A DataFrame is made up of three components:
the index, the columns, and the data.
The most straightforward way to create a DataFrame is to pass a dictionary to the pd.DataFrame()
constructor.
data = {'Name': ['Valheim', 'Among Us', 'Minecraft', 'Fortnite', 'Genshin Impact'],
'Year': [2021, 2018, 2011, 2017, 2020],
'Genre': ['Survival', 'Social Deduction', 'Sandbox', 'Battle Royale', 'Action RPG'],
'Developer': ['Iron Gate Studio', 'InnerSloth', 'Mojang', 'Epic Games', 'miHoYo'],
'Price': [19.99, 4.99, 26.95, 0.00, 0.00]}
df = pd.DataFrame(data)
df
We could also pass a list of dictionaries to the pd.DataFrame()
constructor.
data = [{'Name': 'Valheim', 'Year': 2021, 'Genre': 'Survival', 'Developer': 'Iron Gate Studio', 'Price': 19.99},
{'Name': 'Among Us', 'Year': 2018, 'Genre': 'Social Deduction', 'Developer': 'InnerSloth', 'Price': 4.99},
{'Name': 'Minecraft', 'Year': 2011, 'Genre': 'Sandbox', 'Developer': 'Mojang', 'Price': 26.95},
{'Name': 'Fortnite', 'Year': 2017, 'Genre': 'Battle Royale', 'Developer': 'Epic Games', 'Price': 0.00},
{'Name': 'Genshin Impact', 'Year': 2020, 'Genre': 'Action RPG', 'Developer': 'miHoYo', 'Price': 0.00}]
df = pd.DataFrame(data)
We could also pass a list of lists or tuples to the pd.DataFrame()
constructor.
data = [['Valheim', 2021, 'Survival', 'Iron Gate Studio', 19.99],
['Among Us', 2018, 'Social Deduction', 'InnerSloth', 4.99],
['Minecraft', 2011, 'Sandbox', 'Mojang', 26.95],
['Fortnite', 2017, 'Battle Royale', 'Epic Games', 0.00],
['Genshin Impact', 2020, 'Action RPG', 'miHoYo', 0.00]]
df = pd.DataFrame(data, columns=['Name', 'Year', 'Genre', 'Developer', 'Price'])
We can see the first n
rows and the last n
rows of a DataFrame using the head(n)
and tail(n)
methods. The default value of n
is 5.
df.head(3)
We can also get a random sample of n
rows using the sample(n)
method.
df.sample(2)
We can get the column names of a DataFrame using the columns
attribute.
df.columns
Index(['Name', 'Year', 'Genre', 'Developer', 'Price'], dtype='object')

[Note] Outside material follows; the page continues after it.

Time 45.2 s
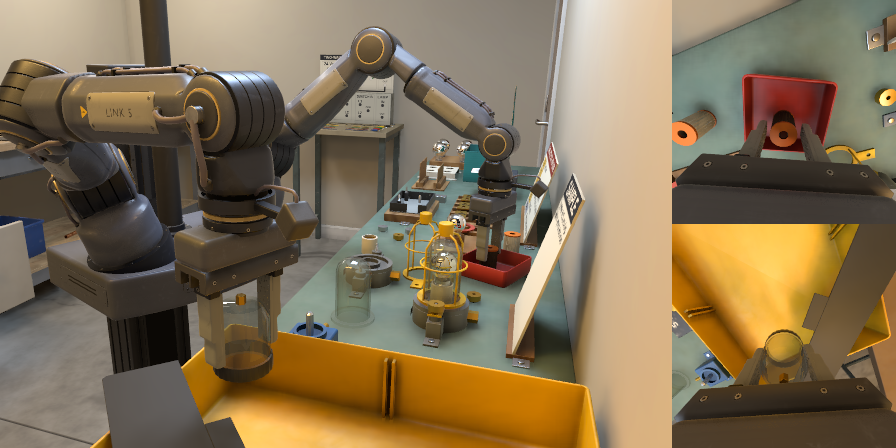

We can also get the column names as a list using the tolist()
method.
df.columns.tolist()
['Name', 'Year', 'Genre', 'Developer', 'Price']
We can rename the columns of a DataFrame using the rename()
method.
df.rename(columns={'Name': 'Game', 'Year': 'Release Year', 'Genre': 'Game Genre', 'Developer': 'Game Developer', 'Price': 'Game Price'}, inplace=True)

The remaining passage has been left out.